## What is Differential Equation?

Have you ever observed the movement of the satellites and rockets or how the planets go around the sun in their orbits? How will you determine their motion? Definitely they follow some scientific laws and these kinds of problems are framed as differential equations.

The weight and height of a normal child will increase as it keeps growing old. How will you say this mathematically? The rate in which the weight of the child increases is dependent to the child’s height. The rate in which something changes is written as a derivative. One quantity is dependent on the other. The relationship between the dependent variable, independent variable and their derivatives is called a differential equation.

## Differential Equations with One Independent Variable (ODE)

The differential equation where the dependent variable depends on only one independent variable is called as an ordinary differential equation (ODE). The notations used for the derivatives are $\frac{dy}{dx},\frac{{d}^{2}y}{d{x}^{2}},{y}^{\prime},{y}^{\u2033}$, etc.

## Differential Equation with Two or More Independent Variables (PDE)

The differential equation where, there are two or more than two independent variable is called as a partial differential equation (PDE). The notations used for partial derivatives are $\frac{\partial x}{\partial y},\frac{{\partial}^{2}x}{\partial {y}^{2}}$, etc.

## Order of a Differential Equation

It is the order of the highest order derivative present in the equation.

For example-

$2{x}^{2}\frac{{d}^{2}y}{d{x}^{2}}+4x\frac{dy}{dx}+y=0$

Here, order of highest order derivative is 2. So, the order is 2.

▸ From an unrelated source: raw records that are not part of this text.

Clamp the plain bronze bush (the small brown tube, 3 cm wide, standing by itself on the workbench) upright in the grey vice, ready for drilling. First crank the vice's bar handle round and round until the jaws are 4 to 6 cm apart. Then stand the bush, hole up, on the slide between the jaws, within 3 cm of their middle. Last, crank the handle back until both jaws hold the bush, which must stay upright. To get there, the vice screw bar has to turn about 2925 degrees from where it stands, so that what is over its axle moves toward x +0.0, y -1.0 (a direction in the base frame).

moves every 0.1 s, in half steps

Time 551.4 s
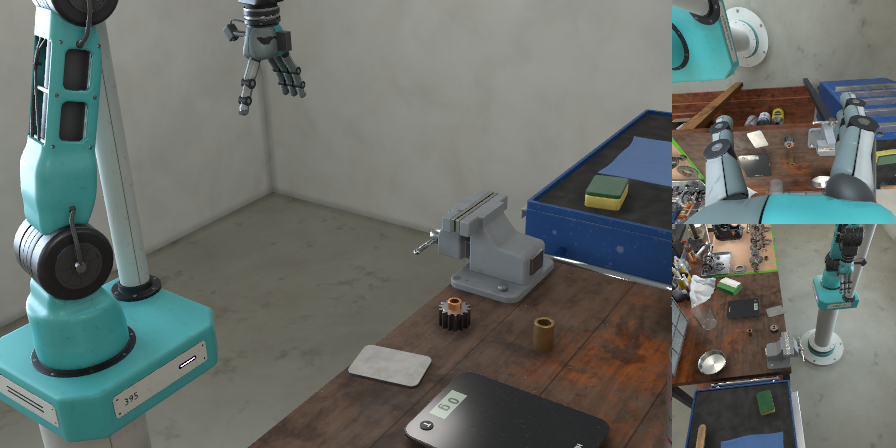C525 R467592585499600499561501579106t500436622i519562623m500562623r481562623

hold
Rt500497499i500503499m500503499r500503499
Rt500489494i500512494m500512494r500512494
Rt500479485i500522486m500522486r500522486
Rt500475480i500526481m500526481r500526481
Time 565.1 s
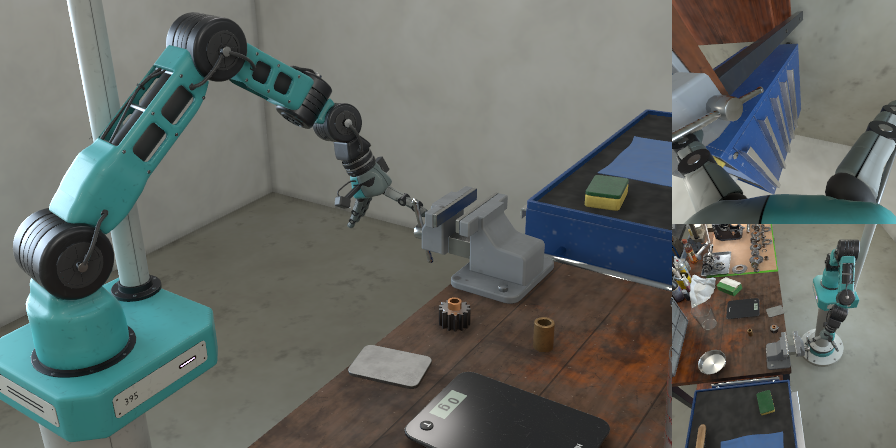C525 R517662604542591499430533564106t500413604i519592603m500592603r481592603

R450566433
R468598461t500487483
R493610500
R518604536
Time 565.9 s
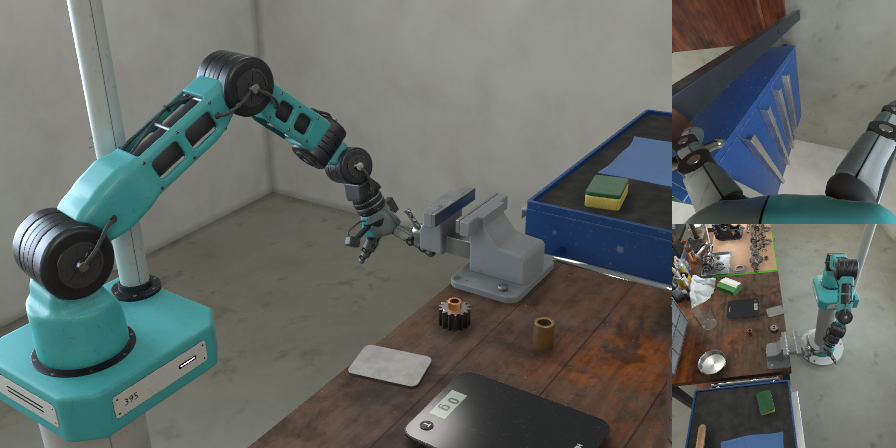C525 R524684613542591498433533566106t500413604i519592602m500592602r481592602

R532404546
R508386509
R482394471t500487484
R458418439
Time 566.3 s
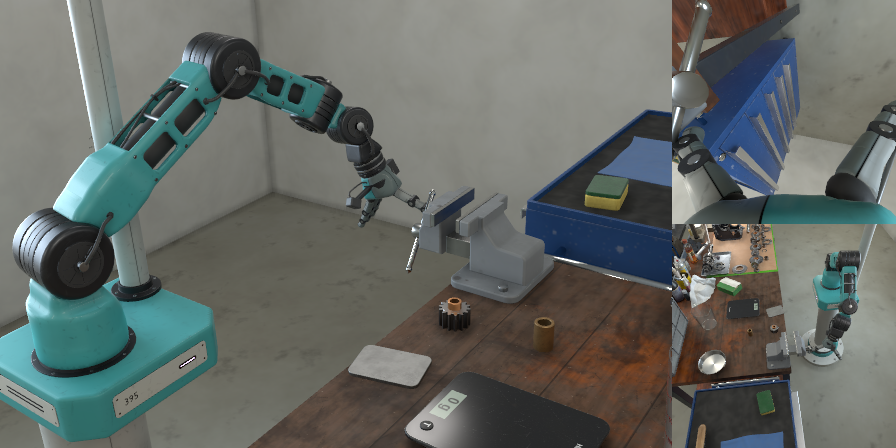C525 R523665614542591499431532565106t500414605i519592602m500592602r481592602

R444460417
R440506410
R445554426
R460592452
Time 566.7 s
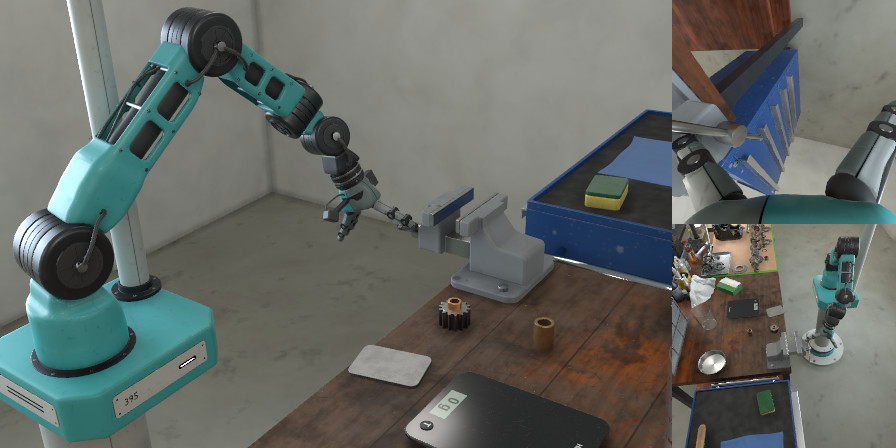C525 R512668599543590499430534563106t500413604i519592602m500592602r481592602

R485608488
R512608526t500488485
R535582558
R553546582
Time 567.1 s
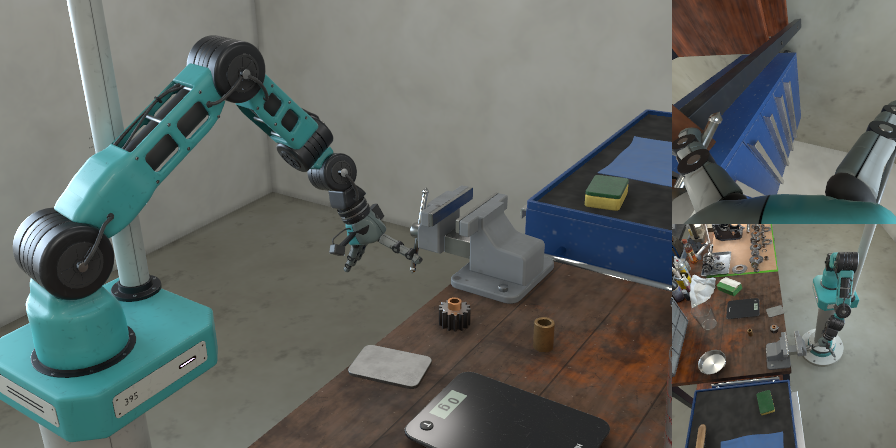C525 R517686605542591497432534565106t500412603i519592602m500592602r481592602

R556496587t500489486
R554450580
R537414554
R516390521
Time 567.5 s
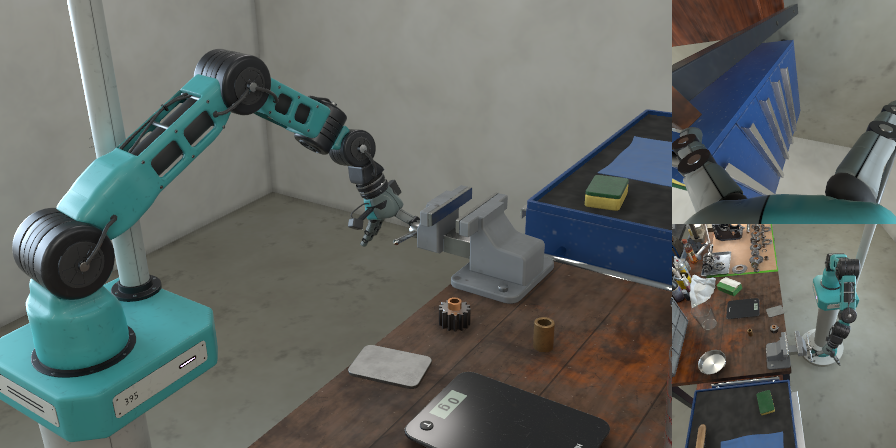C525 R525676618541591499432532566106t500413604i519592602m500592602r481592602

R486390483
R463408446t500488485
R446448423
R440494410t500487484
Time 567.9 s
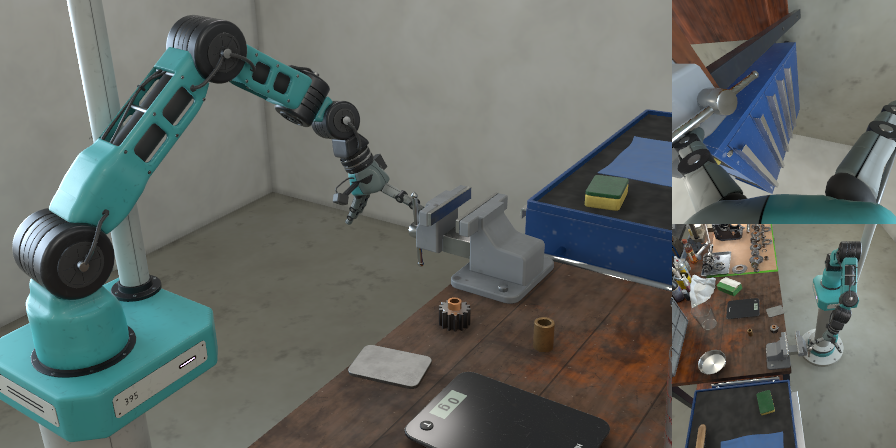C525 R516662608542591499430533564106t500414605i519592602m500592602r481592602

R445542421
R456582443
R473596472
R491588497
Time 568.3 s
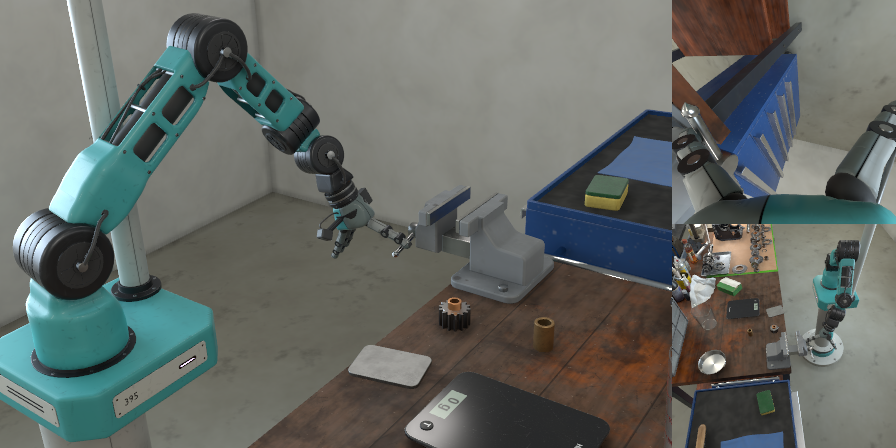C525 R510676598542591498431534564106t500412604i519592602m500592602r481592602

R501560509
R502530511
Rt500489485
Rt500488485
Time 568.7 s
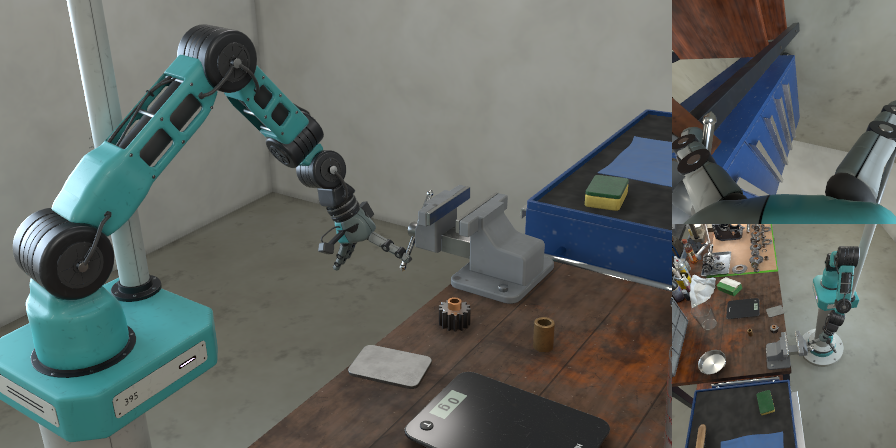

## Degree of a Differential Equation

It is the power of the highest order derivative in the differential equation.

For example-

${\left(\frac{dy}{dx}\right)}^{2}+\frac{dy}{dx}=4$

Here, power of the derivative is 2. So, the degree is 2.

The degree should be a positive integer.

## How is a Differential Equation Formed?

It can be formed from its general solution. The order depends on the arbitrary constants in the general solution.

For example,

Consider, $y=A{x}^{2}+C$ where, A and C are arbitrary constants.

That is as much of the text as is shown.